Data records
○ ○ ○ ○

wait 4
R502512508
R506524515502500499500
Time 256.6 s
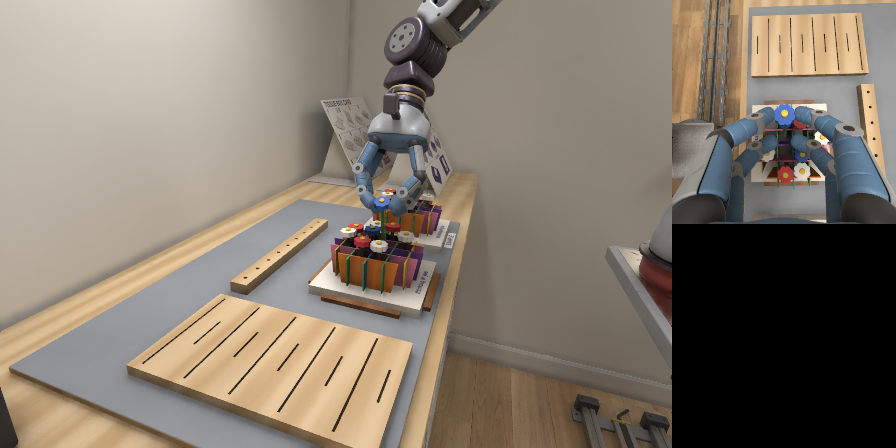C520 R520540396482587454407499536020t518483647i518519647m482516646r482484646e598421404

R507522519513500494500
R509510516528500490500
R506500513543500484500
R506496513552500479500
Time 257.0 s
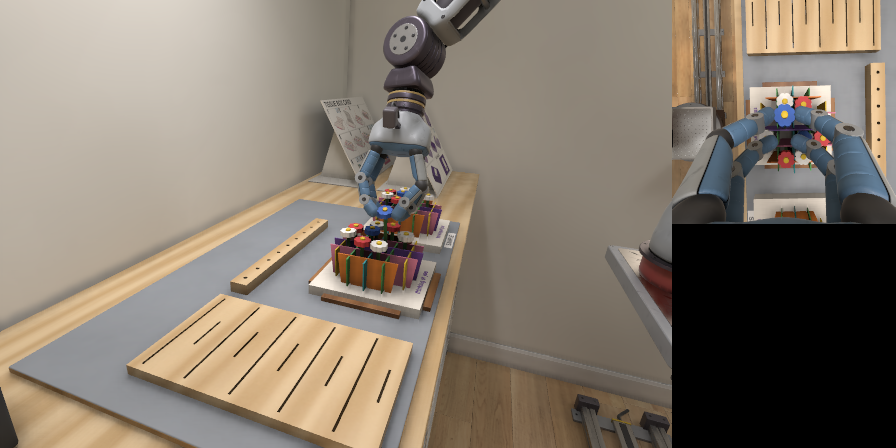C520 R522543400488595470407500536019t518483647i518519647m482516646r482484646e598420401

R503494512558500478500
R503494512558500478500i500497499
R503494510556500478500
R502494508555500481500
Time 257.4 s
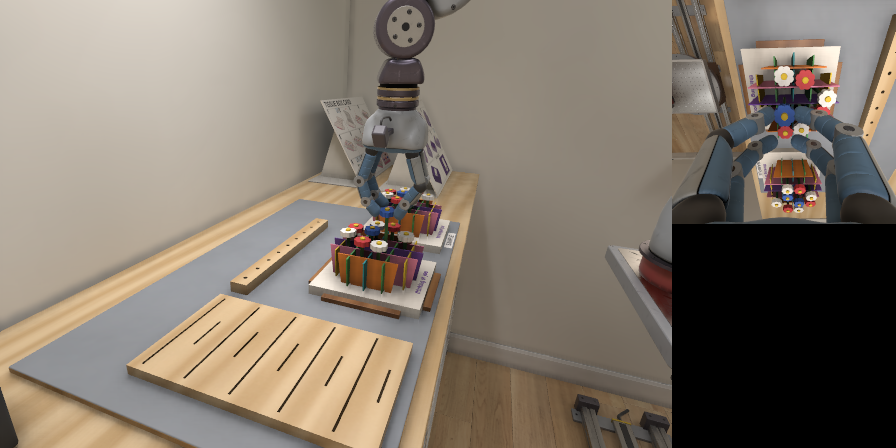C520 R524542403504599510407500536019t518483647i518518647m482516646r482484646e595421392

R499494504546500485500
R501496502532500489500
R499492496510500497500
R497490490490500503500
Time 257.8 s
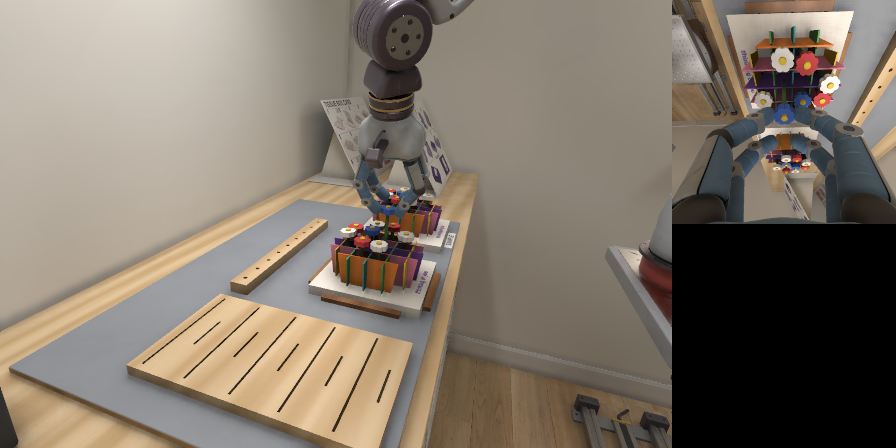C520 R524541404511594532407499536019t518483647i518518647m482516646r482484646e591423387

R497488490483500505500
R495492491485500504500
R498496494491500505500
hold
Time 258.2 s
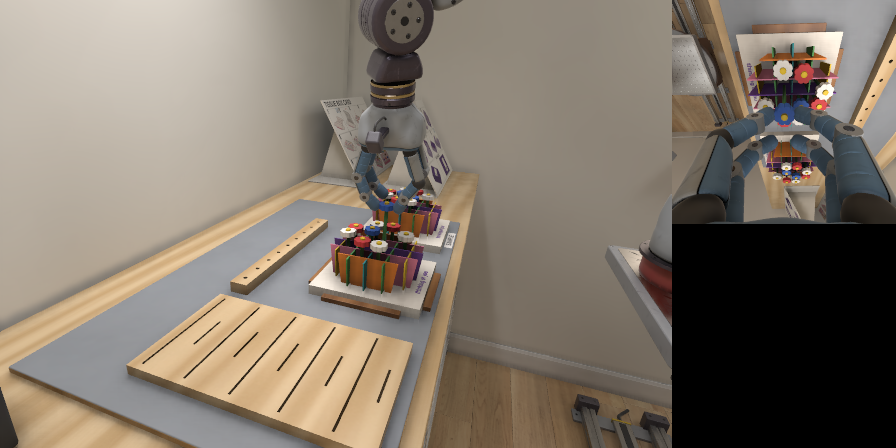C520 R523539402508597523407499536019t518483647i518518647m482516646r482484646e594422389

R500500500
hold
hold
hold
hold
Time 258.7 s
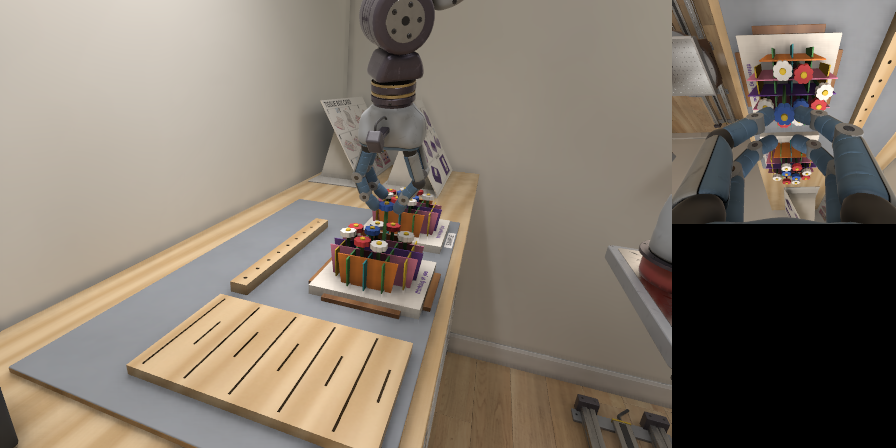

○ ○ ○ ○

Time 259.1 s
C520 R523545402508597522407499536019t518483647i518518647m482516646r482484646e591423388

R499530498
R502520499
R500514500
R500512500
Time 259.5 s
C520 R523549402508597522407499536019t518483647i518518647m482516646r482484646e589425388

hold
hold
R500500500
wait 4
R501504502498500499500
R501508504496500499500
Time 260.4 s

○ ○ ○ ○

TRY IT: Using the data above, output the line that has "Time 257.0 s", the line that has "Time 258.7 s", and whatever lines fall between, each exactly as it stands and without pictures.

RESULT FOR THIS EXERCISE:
Time 257.0 s
C520 R522543400488595470407500536019t518483647i518519647m482516646r482484646e598420401

R503494512558500478500
R503494512558500478500i500497499
R503494510556500478500
R502494508555500481500
Time 257.4 s
C520 R524542403504599510407500536019t518483647i518518647m482516646r482484646e595421392

R499494504546500485500
R501496502532500489500
R499492496510500497500
R497490490490500503500
Time 257.8 s
C520 R524541404511594532407499536019t518483647i518518647m482516646r482484646e591423387

R497488490483500505500
R495492491485500504500
R498496494491500505500
hold
Time 258.2 s
C520 R523539402508597523407499536019t518483647i518518647m482516646r482484646e594422389

R500500500
hold
hold
hold
hold
Time 258.7 s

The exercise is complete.